125 Cong.Rec., S.7047 (daily ed. June 6, 1979).

. The following discussion relates to two points raised in Chief Judge Wright’s opinion:

A. The Dole-Stone Amendment. In the International Security Assistance Act of 1978 the Congress incorporated as Section 26(b) the following provision, which is known as the Dole-Stone Amendment:

It is the sense of the Congress that there should be prior consultation between the Congress and the executive branch of any proposed policy changes affecting the continuation in force of the Mutual Defense Treaty of 1954.

P.L. 95-384, 92 Stat. 746 (1978). Appellant’s brief contends that since the “Congress sought only consultation and did not ask to vote on termination of the treaty”, the constitutional processes need not be followed in terminating the treaty. Appellant’s Brief 9. That is a specious argument. The fact that the Dole-Stone Amendment calls only for “prior consultation” does not mean that if the outcome of that consultation were general agreement with the termination of a treaty that it would not be necessary to terminate the treaty in the constitutional manner. Even Congress cannot permanently waive constitutional rights designed to protect the public, and it did not do so in the Dole-Stone Amendment.

B. The Resolution of Senator Harry F. Byrd, Jr. with Respect to Termination of Mutual Defense Treaties. The record reflects that on January 18, 1979, and again on March 7, 1979, Senator Harry F. Byrd, Jr. of Virginia submitted a resolution to the Senate that provided:

Resolved, that it is the sense of the Senate that approval of the United States Senate is required to terminate any mutual defense treaty between the United States and any other nation.
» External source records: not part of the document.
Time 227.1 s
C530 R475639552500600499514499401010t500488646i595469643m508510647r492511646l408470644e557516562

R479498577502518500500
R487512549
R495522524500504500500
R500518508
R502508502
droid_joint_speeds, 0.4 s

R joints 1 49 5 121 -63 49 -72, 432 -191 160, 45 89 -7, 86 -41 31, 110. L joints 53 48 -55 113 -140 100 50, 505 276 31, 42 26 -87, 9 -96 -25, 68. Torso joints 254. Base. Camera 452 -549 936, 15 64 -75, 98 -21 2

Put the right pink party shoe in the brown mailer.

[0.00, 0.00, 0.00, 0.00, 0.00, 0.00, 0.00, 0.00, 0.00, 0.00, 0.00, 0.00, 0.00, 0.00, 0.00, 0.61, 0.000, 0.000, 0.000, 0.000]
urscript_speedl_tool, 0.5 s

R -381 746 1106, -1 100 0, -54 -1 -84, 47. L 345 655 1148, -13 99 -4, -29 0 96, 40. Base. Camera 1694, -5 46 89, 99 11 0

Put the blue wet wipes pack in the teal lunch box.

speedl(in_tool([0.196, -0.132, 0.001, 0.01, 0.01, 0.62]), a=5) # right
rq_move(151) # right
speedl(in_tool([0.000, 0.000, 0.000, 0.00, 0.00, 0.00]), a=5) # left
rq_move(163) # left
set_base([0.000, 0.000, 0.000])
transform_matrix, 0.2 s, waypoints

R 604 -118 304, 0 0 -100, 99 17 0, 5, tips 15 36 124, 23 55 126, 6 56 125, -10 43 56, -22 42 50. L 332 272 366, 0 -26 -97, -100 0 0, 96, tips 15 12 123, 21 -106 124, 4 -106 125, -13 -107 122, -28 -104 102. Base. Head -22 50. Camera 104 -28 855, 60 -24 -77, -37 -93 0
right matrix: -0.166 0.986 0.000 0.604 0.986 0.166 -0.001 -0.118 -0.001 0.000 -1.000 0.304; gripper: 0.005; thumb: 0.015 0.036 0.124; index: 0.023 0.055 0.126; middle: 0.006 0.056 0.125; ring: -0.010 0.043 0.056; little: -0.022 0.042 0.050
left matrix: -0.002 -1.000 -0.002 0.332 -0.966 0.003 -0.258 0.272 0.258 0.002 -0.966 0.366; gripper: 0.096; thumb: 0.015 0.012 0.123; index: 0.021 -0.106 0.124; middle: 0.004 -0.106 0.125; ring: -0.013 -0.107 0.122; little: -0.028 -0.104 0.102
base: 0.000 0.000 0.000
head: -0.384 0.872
S.Res. 15, 96th Cong., 1st Sess., 125 Cong.Rec. S.220, S.2147, January 18, March 7, 1979. This resolution was referred to the Committee on Foreign Relations which substituted antagonistic language and reported it back as S.Res. 15. S.Rep.No. 96-119, 96th Cong., 1st Sess. 1 — 19— 79. The substitute language provided:

Resolved, That it is the sense of the Senate that treaties or treaty provisions to which the United States is a party should not be terminated or suspended by the President without the concurrence of the Congress except where—

(1) the treaty provisions in question have been superseded by a subsequent, inconsistent statute or treaty; or

(2) material breach, changed circumstances, or other factors recognized by international law, or provisions of the treaty itself, *740give rise to a right of termination or suspension on the part of the United States;

The substitute was an obvious attempt to subvert the purpose of Senator Byrd’s resolution. It would have effectively silenced the Senate’s voice in the termination of practically any treaty because most treaties provide for a “right of termination or suspension on the part of the United States.” The Senate understood this, so in a June 6th floor contest between the Byrd resolution and the substitute resolution, the Byrd resolution was adopted by the Senate 59-35. Since that date, however, the Senate leadership has prevented the amended S.Res. 15 from coming to a final vote (App. 660). Thus, while the situation remains unresolved, the Senate’s most recent expression overwhelmingly (59 to 35) interpreted the Constitution to require the approval of the United States Senate to termination of “any mutual defense treaty between the United States and another nation.”